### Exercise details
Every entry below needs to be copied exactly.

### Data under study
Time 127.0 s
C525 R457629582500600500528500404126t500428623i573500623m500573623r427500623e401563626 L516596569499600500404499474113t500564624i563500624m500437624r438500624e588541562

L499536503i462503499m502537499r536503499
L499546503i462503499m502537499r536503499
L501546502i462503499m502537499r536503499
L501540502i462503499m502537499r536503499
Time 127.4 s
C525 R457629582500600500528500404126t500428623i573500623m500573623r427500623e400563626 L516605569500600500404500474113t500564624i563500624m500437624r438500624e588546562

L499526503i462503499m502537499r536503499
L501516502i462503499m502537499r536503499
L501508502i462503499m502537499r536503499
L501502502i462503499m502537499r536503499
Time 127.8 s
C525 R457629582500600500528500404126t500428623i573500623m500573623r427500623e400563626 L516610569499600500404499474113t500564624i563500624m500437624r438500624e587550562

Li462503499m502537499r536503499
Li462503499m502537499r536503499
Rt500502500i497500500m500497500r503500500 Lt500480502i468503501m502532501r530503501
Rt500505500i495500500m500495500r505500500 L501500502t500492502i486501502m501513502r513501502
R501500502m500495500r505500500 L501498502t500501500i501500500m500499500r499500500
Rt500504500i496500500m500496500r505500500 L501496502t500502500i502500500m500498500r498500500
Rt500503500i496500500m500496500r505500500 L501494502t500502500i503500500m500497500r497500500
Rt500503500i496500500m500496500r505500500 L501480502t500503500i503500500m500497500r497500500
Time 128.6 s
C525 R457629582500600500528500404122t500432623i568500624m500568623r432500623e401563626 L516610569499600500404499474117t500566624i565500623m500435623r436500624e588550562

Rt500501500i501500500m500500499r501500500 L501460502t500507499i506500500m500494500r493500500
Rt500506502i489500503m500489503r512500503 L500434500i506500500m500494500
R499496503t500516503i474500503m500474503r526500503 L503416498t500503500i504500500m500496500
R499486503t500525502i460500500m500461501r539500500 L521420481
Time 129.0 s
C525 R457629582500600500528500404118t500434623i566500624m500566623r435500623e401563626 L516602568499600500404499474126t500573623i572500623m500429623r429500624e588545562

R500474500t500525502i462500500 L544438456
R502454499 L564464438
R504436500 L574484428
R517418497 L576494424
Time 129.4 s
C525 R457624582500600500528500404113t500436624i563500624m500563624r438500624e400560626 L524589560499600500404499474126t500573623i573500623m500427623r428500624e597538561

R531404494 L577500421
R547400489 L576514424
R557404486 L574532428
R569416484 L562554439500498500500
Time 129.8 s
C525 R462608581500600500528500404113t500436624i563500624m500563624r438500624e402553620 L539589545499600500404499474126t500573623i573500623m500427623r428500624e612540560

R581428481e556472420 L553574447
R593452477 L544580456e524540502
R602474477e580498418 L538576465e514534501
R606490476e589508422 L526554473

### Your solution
Time 127.0 s
C525 R457629582500600500528500404126t500428623i573500623m500573623r427500623e401563626 L516596569499600500404499474113t500564624i563500624m500437624r438500624e588541562

L499536503i462503499m502537499r536503499
L499546503i462503499m502537499r536503499
L501546502i462503499m502537499r536503499
L501540502i462503499m502537499r536503499
Time 127.4 s
C525 R457629582500600500528500404126t500428623i573500623m500573623r427500623e400563626 L516605569500600500404500474113t500564624i563500624m500437624r438500624e588546562

L499526503i462503499m502537499r536503499
L501516502i462503499m502537499r536503499
L501508502i462503499m502537499r536503499
L501502502i462503499m502537499r536503499
Time 127.8 s
C525 R457629582500600500528500404126t500428623i573500623m500573623r427500623e400563626 L516610569499600500404499474113t500564624i563500624m500437624r438500624e587550562

Li462503499m502537499r536503499
Li462503499m502537499r536503499
Rt500502500i497500500m500497500r503500500 Lt500480502i468503501m502532501r530503501
Rt500505500i495500500m500495500r505500500 L501500502t500492502i486501502m501513502r513501502
R501500502m500495500r505500500 L501498502t500501500i501500500m500499500r499500500
Rt500504500i496500500m500496500r505500500 L501496502t500502500i502500500m500498500r498500500
Rt500503500i496500500m500496500r505500500 L501494502t500502500i503500500m500497500r497500500
Rt500503500i496500500m500496500r505500500 L501480502t500503500i503500500m500497500r497500500
Time 128.6 s
C525 R457629582500600500528500404122t500432623i568500624m500568623r432500623e401563626 L516610569499600500404499474117t500566624i565500623m500435623r436500624e588550562

Rt500501500i501500500m500500499r501500500 L501460502t500507499i506500500m500494500r493500500
Rt500506502i489500503m500489503r512500503 L500434500i506500500m500494500
R499496503t500516503i474500503m500474503r526500503 L503416498t500503500i504500500m500496500
R499486503t500525502i460500500m500461501r539500500 L521420481
Time 129.0 s
C525 R457629582500600500528500404118t500434623i566500624m500566623r435500623e401563626 L516602568499600500404499474126t500573623i572500623m500429623r429500624e588545562

R500474500t500525502i462500500 L544438456
R502454499 L564464438
R504436500 L574484428
R517418497 L576494424
Time 129.4 s
C525 R457624582500600500528500404113t500436624i563500624m500563624r438500624e400560626 L524589560499600500404499474126t500573623i573500623m500427623r428500624e597538561

R531404494 L577500421
R547400489 L576514424
R557404486 L574532428
R569416484 L562554439500498500500
Time 129.8 s
C525 R462608581500600500528500404113t500436624i563500624m500563624r438500624e402553620 L539589545499600500404499474126t500573623i573500623m500427623r428500624e612540560

R581428481e556472420 L553574447
R593452477 L544580456e524540502
R602474477e580498418 L538576465e514534501
R606490476e589508422 L526554473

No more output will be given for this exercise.